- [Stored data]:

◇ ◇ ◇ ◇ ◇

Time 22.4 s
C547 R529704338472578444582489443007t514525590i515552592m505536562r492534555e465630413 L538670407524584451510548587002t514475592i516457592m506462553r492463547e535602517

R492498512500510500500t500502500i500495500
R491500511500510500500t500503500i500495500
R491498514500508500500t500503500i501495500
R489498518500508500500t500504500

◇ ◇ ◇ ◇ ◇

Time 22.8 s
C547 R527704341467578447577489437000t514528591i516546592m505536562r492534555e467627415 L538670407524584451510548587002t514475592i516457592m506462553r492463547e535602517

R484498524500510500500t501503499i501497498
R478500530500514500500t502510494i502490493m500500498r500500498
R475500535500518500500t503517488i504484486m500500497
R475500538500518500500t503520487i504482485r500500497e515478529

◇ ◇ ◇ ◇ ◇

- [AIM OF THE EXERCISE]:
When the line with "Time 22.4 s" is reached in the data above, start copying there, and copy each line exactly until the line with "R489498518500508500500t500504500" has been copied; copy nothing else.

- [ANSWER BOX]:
Time 22.4 s
C547 R529704338472578444582489443007t514525590i515552592m505536562r492534555e465630413 L538670407524584451510548587002t514475592i516457592m506462553r492463547e535602517

R492498512500510500500t500502500i500495500
R491500511500510500500t500503500i500495500
R491498514500508500500t500503500i501495500
R489498518500508500500t500504500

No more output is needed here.